Within a month Leech became involved in financial difficulties and did not complete the house. It appears from the record that the plumbing and a portion of the painting, and other minor matters, were left uncompleted, and that it would cost about $200 to finish the house. Leech ceased work upon the house, and the cement contractor, Halswanter, who had not been paid, filed his notice of lien for $230, which lien was adjudged in these consolidated actions to be superior to the mortgage, and is not disputed by the appellant.
In October, 1917, Leech being in default in the payment of interest upon the first mortgage, Mr. Patterson, the representative of the mortgagee, telephoned to Guy, who had the trust deed, and Guy said that he would pay the interest as soon as he could get a deed from Mr. Leech conveying the property to him. He later paid the interest and said he had received a deed from Leech. Guy had called upon Leech in October and had asked what was to be done about *707 completing the house, and Leech had told him that he was trying very hard to dispose of the house, and Guy had suggested that Leech deed the property to him to avoid the expense and trouble of a foreclosure of his deed of trust. Leech asked for more time, which was granted, and later, upon another request from Guy, he executed a quitclaim deed to Guy.
In November, 1917, Guy filed his notice of lien and returned to Leech the trust deed and note and the quitclaim deed. He made no reconveyance of the property, but merely returned to Leech the evidences of the transfer of interest to himself. So far as the record shows, the trust deed is still on record unreleased and affects the title to this property. Guy now seeks to enforce his mechanic’s lien. He takes the position that he accepted the trust deed in payment for his lumber upon the understanding that it was to be subject only to the first mortgage, and upon the understanding that the house would be completed by Leech, and that as an intervening lien has accrued and the house is not completed, he does not wish to rely on his trust deed, but wishes to enforce his mechanic’s lien.
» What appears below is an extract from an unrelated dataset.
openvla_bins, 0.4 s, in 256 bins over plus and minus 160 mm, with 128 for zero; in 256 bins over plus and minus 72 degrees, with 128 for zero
His explanation of his return of the quitclaim deed to the property, given to him in October by Guy, is that it was not a grant deed and was not signed by the wife of Leech, and that, therefore, it was not a deed satisfactory to him, and he had consequently returned the instrument to Leech.
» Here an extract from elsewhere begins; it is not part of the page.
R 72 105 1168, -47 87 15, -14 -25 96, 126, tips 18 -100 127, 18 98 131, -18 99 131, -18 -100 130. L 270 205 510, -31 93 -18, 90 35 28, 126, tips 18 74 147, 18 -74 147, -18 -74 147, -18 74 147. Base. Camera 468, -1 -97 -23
We may eliminate the question of the sufficiency of the second deed and of Guy’s acceptance thereof; for it appears to us that the facts regarding the trust deed are decisive of this case. Respondent agreed, as appears by his own testimony, to accept the trust deed in payment of his debt, which trust deed was to be inferior to the building money mortgage given to Mrs. Bond. He represented to Mrs. Bond that this would be done after he had been told that she would consider the loan a heavy one unless he agreed to do this. In other words, he, by his representations, caused her to believe in the security of the loan and to advance the money. The advancement of this money by her for the building was an advantage of him, as he was selling the lumber, and had sold lumber under such conditions to Leech for several other houses. He acted in accordance with his representations and took the trust deed. His later disappointment in re *708 gard to the action of Leech in not paying the cement bill and in not completing the house cannot affect the rights of Mrs. Bond. This is a matter between Guy and Leech. The arguments of respondent that Leech has not fulfilled his part of the contract and, therefore, Guy is not bound thereby, would be pertinent if the contest was between Guy and Leech. The value of Mrs. Bond’s security is impaired because Leech has not completed the building, and, for the same reason, the value of Guy’s security is impaired. Leech has not fulfilled his duty toward either of them. Bach took this chance with reference to Leech. There appears to be no reason why Guy should shift his share of this burden upon -the shoulders of Mrs. Bond in addition, to her own share of the burden.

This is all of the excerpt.